Charlotte Dujardin on Emma Blundell’s MSJ Top Secret. a four-year-old mare (Totilas x Dacaprio). Photo Courtesy of Risto Aaltonen

June 24, 2015

By KENNETH J. BRADDICK

When Charlotte Dujardin went to Denmark for a riding clinic last year most of the fans who packed the stadium had only ever seen her ride the “amazing” Valegro and thought of her only as the rider of a trained horse.

But after riding a couple of dozen young horses–some of them, well, misbehaving as youngsters will–the double Olympic gold medalist who turns 30 years old before the next European Championships in Aachen, Germany in August believes she “shut up a lot of people” who thought she was “a one-trick person.”

Now, Charlotte is in a partnership with Emma Blundell, more than a year younger but as determined to succeed as a breeder of mares with excellent dressage bloodlines that most of all are rideable as Charlotte has proven herself as a trainer and competitor at the top of the sport.

Charlotte showed she could train horses when she took Fernandez, a Westfalen gelding, to Grand Prix before selling the horse for another rider to make the Norwegian team at the 2013 European Championships while Charlotte focused on Valegro.

The career Valegro has been historic–the first ever medals for Great Britain in dressage in a century of Olympic competition, the first ever British World Cup champion and the holder of all three Grand Prix score records in addition to World Games and European medals of assorted colors.
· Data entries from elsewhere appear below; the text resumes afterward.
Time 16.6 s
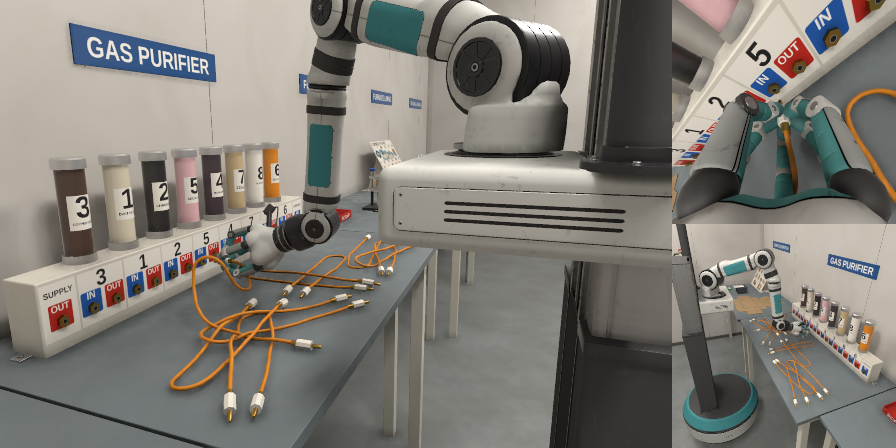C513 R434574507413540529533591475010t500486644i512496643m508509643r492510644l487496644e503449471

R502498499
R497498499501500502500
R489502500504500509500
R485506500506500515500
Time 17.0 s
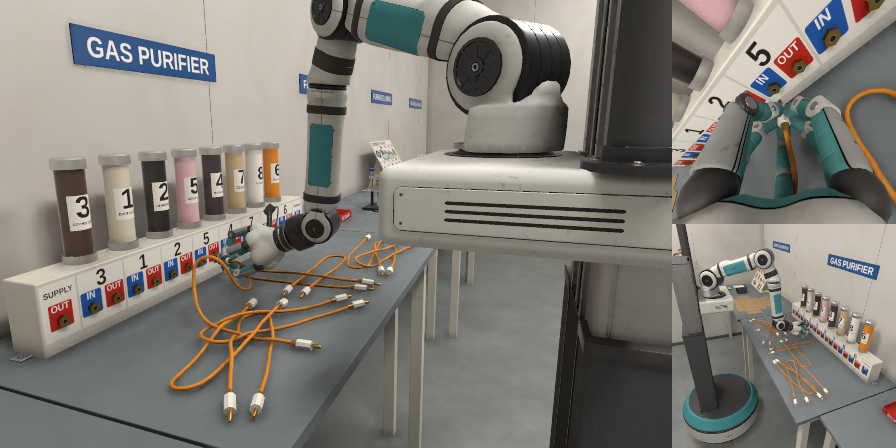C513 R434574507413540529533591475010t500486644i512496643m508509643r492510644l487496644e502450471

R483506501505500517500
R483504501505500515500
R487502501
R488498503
Charlotte is looking beyond the Olympics in Rio de Janeiro in 2016 and the retirement of  the KWPN gelding now aged 13.

Charlotte Dujardin and Florentina
Charlotte Dujardin and Florentina

Looking to the future, she bought the gray mare Florentina as a two-year-old at auction for herself. The mare, now five, has been competed successfully by Charlotte. As a result of the partnership with Emma, “Flora” was sent up to Mount St. John for an embryo transfer.

 

“It’s amazing how many people think I’ve been offered thousands of horses to ride,” Charlotte told dressage-news.com in a recent interview about the partnership with Emma Blundell’s Mount St. John breeding operation.

“That hasn’t been the case. I haven’t been offered horses left, right and center. It’s a very tough world from a rider’s point of view. It’s a lot of hard work, a very expensive sport. You have to have the right partnership, the right relationship with the person to work with.
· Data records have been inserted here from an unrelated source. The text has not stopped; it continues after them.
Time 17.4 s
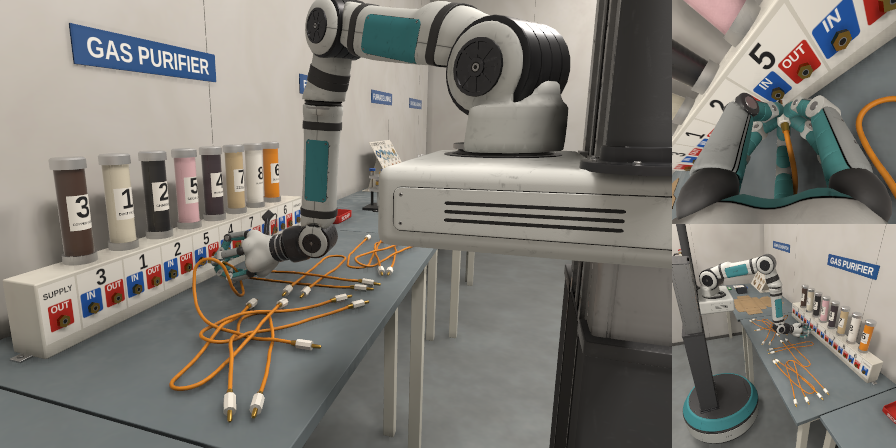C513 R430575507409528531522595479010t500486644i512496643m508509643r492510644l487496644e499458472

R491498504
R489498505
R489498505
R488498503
“Now having Emma behind me as an owner is really, really exciting for me as a rider, to have someone supportive behind me supplying me with fantastic horses.”

Mount St. John Freestyle, the first dressage foal bought by Emma from the Verden Elite Auction, made her first outing with Charlotte only weeks into their new partnership, the pair logging a victory with a mark of 8.26.

She also competed Top Secret, nicknamed “Rosie,” Mount St. John’s first homebred at the four-year-old’s first show, winning on a result of 8.42.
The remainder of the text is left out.